These transformations are realised by standard techniques from numerical linear algebra (i.e., Gauss-Jordan elimination).

4.2 Parallel Simplex Variants

In message passing architectures, interprocessor communication is much more expensive than local memory access. Hence, many algorithm implementation details are constrained given the mapping of data to processors. The simplex algorithm shares similar characteristics with solution of linear systems, matrix multiplication, and other common matrix operations. Previous work on distributed matrix algorithms has advocated row or column partitioning of matrices [1] [8] [15]. We have considered similar schemes for distributing the matrix of constraints across the nodes of a hypercube [19].

In the column partitioned method, shown in Figure 10, complete columns are divided equally among the processors. To identify the column to enter the basis, each hypercube node must first find the local minimum of the objective values for those columns in its local memory, then cooperate with other nodes to identify and distribute the identity of the column containing the minimum objective value. Conversely, the single node containing the pivot column must identify the column to leave the basis. Thus, partitioning the matrix by columns creates both parallel and sequential computation phases.

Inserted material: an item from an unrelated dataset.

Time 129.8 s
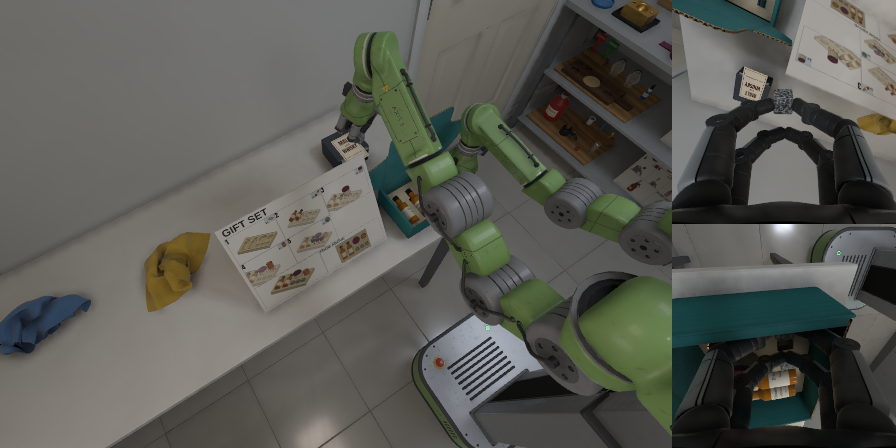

In the row partitioned strategy, complete rows of the matrix are divided equally among the processors. As Table 2 shows, this approach also creates
both parallel and sequential computation phases. Despite the similarities suggested by Table 2, the performance of simplex algorithms based on row and column data partitions can be strikingly different. Why? Distributed linear systems solvers process $n \times n$ matrices. The constraint matrices processed by the simplex method contain many fewer rows than columns. Moreover, the ratio of the number of rows to columns can vary dramatically. This variance, coupled with the differences in matrix sparsity, is manifest in the relative costs of communication, sequential computation, and parallel computation. Hence, neither row nor column partitioning is uniformly superior. To understand the dynamics of algorithm interaction with matrix structure, application visualisation tools are necessary.

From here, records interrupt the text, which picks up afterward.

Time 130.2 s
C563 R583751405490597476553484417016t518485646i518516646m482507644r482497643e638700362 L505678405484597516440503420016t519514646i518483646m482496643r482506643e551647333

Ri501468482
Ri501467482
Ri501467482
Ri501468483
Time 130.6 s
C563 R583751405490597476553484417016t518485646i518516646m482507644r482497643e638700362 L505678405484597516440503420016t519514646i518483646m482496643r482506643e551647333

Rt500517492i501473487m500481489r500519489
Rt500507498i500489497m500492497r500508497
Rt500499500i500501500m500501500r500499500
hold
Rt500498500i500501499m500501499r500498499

### 4.3 Simplex Performance Visualization

Earlier study [19] suggested that, despite variations in matrix structure, row partitioned simplex implementations often yielded better performance. However, counterexamples exist; Figure 11 shows the non-zero matrix structure of one such problem. Although the 7:1 ratio of columns to rows suggests the reason that column partitioning is preferable, the details are best grasped via visualisation.

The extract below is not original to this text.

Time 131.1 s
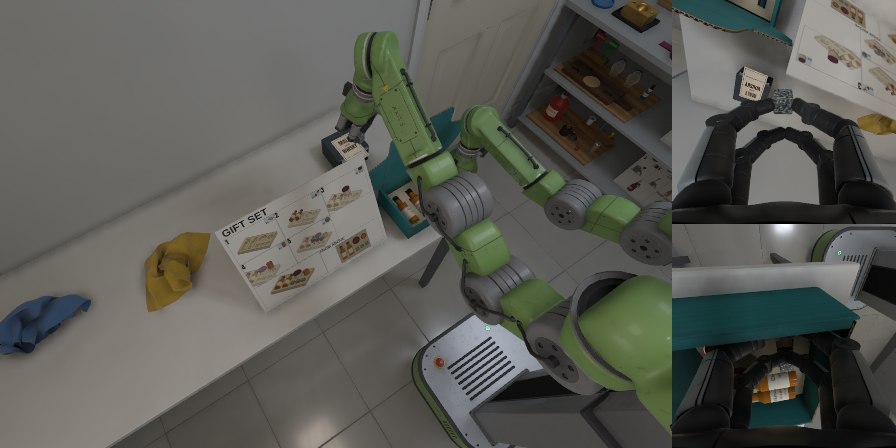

Figures 12 and 13 show four views of the number of messages sent between tasks of the row partitioned simplex algorithm on a 16 node Intel iPSC/2 hypercube. Recall that in a $D$-dimensional hypercube, a node with address $n$ is directly connected only to those other nodes with addresses whose binary expansions differ from $n$ in exactly one bit. Although messages must cross multiple communication links to reach some nodes, the maximum distance between any two nodes is $D$. When exploring performance at the hardware and system software levels, understanding node connectivity is crucial. However, at the application level, messages are exchanged by tasks, not hypercube nodes. Hence,

---

In reality, there are many subvariations of both row and column partitioning, and each has differing performance; see [19] for complete details.
Figure 11: Simplex Benchmark SCSD1

Figure 12 and subsequent figures show the logical interaction of tasks, not the physical transfer of data. We emphasise that complete understanding requires performance visualisation at all levels, hardware, system software, algorithm, and application. By separating the levels, the performance contributions of each level are manifest.

In Figure 12 the peaks represent the logarithmic combining necessary to identify global minima. In Figure 13 the logarithmic combining appears as lightly shaded regions in the density view and as clustered contour lines in the contour view. Because task zero is the root of the combining tree, during each simplex iteration it must broadcast the identity of the task containing the global minimum. The identified task then broadcasts the needed row to all other tasks. If the workload were perfectly distributed, each task would broadcast an equal number of times. Excluding messages due to the logarithmic combining, all other variations in communication traffic are attributable to this load.

*In the 3-dimensional displays, counts greater than thirty were clipped, hence the uniformity.
imbalance. The multiplicity of views reflects our belief that an integrated performance visualisation system should permit the performance analyst to select those views that correspond to his or her personal preference and needs.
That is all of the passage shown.